Les comtés lorrains en 1250
Les comtés lorrains en 1250

     Pour nos quatre derniers sites nous abordons à nouveau une énigme posée par la Lorraine médiévale et symbolisée par la Colline Inspirée de Maurice Barrès. Ce point culminant des côtes de Moselle fut au moyen-age le siège d'un comté puissant, le Comté de Vaudémont (ci-contre) au cœur des possessions du duc de Lorraine à qui il devait hommage. En 1202 Simon II de Lorraine cède la souveraineté du comté à Thiébaut Ier de Bar. Hugues III de Vaudémont épouse Marguerite de Bar fille de Thiébaut avant 1231 ce qui resserre les liens entre les deux comtés. Leur fils Henri Ier de Vaudémont révèle sa bravoure en battant le duc de Lorraine Ferry III à Vaxoncourt. C'est à cette occasion qu'il fait connaissance avec Charles d'Anjou et l'accompagna avec son fils Renaud à la conquête de la Sicile. Or, en se reportant aux n° 7 et 8 de Provence, on voit que les habitudes angevines ne sont pas encore totalement perdues auprès des successeurs apanagistes des Plantagenêts. Mais il est plus logique d'affecter nos sites  à Henri II de Vaudémont (1255-1299) contemporain et vassal d'Henri III de bar (1259-1302) à qui nous avons affecté les sites du comté de Bar n°7 à o ci-dessus.

 

      Le comté de Vaudémont a pour capitale Vaudémont au centre du Saintois situé à l'extrémité opposée au sanctuaire sur la colline de Sion. Il reste le donjon ou tour de Brunehaut du château des comtes du X ou XIème siècle (ci-contre), le reste de la forteresse ayant été rasé par Richelieu lors de la Guerre de Trente Ans. La colline est sur la commune de Saxon-Sion dont l'étymologie ne peut nous laisser indifférents ! Il ne semble pas sérieux d'invoquer une origine mérovingienne pour un nom aussi précis (les Saxons s'appelaient alors Saisnes) par contre, il n'est pas impossible que le nom du village se soit transformé si celui-ci a hébergé quelques troupes anglo-saxonnes près du château comtal au XIIIème ou début du XIVème siècle comme les sites déjà étudiés.

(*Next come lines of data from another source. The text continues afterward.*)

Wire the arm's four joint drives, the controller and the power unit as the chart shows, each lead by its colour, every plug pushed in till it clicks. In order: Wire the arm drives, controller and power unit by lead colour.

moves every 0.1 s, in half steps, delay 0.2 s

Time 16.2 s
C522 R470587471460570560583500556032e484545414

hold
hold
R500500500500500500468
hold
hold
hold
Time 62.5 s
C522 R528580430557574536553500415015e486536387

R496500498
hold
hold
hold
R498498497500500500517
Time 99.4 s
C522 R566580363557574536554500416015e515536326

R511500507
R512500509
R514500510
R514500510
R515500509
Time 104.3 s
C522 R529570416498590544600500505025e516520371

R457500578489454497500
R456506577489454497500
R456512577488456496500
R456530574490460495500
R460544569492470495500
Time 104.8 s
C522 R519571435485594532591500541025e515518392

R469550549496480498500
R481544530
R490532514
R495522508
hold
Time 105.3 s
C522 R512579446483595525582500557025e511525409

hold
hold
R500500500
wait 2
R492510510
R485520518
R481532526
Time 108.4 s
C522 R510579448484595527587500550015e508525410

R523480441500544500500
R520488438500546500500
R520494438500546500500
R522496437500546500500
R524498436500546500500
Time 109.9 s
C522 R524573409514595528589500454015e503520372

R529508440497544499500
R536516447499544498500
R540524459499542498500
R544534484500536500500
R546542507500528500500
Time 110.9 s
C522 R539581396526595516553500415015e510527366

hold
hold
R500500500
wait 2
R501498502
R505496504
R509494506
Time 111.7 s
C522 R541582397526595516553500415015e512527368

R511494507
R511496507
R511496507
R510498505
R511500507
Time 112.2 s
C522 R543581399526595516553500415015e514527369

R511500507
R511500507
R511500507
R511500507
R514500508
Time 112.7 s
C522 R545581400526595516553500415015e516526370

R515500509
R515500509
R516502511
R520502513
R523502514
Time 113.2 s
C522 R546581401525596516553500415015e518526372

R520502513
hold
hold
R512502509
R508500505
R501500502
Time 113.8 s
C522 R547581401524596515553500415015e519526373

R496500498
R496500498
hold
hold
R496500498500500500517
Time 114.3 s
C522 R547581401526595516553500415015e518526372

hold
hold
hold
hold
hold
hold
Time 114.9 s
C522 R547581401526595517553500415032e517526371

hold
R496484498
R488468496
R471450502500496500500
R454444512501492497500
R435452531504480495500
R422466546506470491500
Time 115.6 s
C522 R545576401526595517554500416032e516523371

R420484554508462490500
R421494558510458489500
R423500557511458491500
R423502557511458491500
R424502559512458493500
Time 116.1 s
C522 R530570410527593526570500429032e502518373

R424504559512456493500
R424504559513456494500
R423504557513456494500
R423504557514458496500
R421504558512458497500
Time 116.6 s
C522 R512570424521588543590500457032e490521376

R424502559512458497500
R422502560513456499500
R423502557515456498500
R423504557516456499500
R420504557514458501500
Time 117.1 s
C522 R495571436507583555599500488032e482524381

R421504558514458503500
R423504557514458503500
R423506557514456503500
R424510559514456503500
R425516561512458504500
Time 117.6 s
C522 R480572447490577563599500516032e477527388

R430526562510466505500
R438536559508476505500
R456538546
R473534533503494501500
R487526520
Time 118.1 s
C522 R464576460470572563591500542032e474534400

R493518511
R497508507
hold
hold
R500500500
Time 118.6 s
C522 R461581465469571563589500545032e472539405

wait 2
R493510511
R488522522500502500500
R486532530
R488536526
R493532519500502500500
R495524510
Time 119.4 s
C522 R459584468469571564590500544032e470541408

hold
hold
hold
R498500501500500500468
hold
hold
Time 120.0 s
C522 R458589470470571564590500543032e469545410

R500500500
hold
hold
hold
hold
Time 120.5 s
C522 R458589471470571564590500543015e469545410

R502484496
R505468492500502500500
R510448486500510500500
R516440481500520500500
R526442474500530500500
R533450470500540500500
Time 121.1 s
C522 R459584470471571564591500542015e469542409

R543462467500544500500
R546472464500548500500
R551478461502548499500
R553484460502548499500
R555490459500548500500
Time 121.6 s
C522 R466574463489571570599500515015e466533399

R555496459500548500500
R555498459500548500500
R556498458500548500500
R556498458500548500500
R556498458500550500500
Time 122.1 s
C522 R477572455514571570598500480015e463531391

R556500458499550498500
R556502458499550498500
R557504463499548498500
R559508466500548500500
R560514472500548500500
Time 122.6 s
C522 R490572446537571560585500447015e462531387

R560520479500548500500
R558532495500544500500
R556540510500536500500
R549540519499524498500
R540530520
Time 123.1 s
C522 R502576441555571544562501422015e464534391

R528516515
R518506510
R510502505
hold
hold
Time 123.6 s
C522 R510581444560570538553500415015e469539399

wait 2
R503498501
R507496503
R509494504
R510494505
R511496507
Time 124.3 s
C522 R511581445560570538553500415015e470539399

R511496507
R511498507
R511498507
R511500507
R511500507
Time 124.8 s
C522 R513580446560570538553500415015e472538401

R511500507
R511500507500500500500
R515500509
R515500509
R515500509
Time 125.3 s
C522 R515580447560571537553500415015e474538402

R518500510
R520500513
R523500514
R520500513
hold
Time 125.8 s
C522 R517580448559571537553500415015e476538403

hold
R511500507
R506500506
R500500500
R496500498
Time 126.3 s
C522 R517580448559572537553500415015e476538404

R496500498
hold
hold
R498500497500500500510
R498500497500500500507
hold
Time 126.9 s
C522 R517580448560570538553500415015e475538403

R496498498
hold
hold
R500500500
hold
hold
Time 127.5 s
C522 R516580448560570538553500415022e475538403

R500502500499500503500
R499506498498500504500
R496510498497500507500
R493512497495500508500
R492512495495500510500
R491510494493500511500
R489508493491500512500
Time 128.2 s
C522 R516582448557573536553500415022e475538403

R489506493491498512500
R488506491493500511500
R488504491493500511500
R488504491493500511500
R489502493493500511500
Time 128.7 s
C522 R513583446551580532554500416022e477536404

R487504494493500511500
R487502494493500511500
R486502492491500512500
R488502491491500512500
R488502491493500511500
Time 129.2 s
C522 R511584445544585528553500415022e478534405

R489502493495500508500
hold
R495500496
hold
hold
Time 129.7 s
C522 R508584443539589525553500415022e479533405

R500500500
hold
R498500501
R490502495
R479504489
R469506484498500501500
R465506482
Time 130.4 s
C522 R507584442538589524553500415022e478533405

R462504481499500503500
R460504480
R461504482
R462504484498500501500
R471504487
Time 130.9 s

     - w - Soncourt, 54170 Crépey :

 

     Au nord-ouest de Sion près de Selaincourt, le site est une combe regardant vers la Moselle. De l'autre coté de la crête et des bois d'Allain et de Colombey on trouve les sites de la voie romaine Lyon - Trèves n°5 et 6.

     - x - La Haie des Saulniers, 54740 Vaudeville :

       Au nord est de Sion, le site serait bien placé s'il était au sommet de la colline pour surveiller la Moselle et notamment le vieux château des comtes de vaudémont à Bainville-aux-Miroirs (ci-contre). Saluons au passage une grande famille de Mayenne venue s'implanter tout près au château de Harouè, de sont issues deux branches :

     - y - Soncourt, 88170 Soncourt :

 

     A l'est de Sion le site est orienté vers Mirecourt au sud-est, c'est une combe en bord de plateau, il contrôle la route Sion-Toul qui passait par la valée de l'Aroffe. Le site de guet devait se trouver en haut de la colline de Moussemont à 416m. On trouve un oppidum à Gemonville et un palais de Dagobert Ier à Vicherey.

     - z - Le Saunier, 88270 Saint-Vallier :

     Châtel-sur-Moselle est l'un des plus grand château fort d'Europe avec 5 hectares et 22 tours. C'est le second pôle du comté de Vaudémont, après Sion, construit entre 1072 et 1100. Le site du Saunier pouvait surveiller à l'amont le cours de la Moselle jusqu'à la place forte des évêques de Metz à Epinal. si le Saunier n'est pas contemporain de l'édification du château, il peut l'être de son premier agrandissement entre 1220 et 1250 par Hugues II de Vaudémont (1188-1242) suite à un prêt du frère de sa belle-fille et son seigneur Henri II de Bar (1214-1239) donc surement un peu antérieurement aux autres sites du Bar-Vaudémont.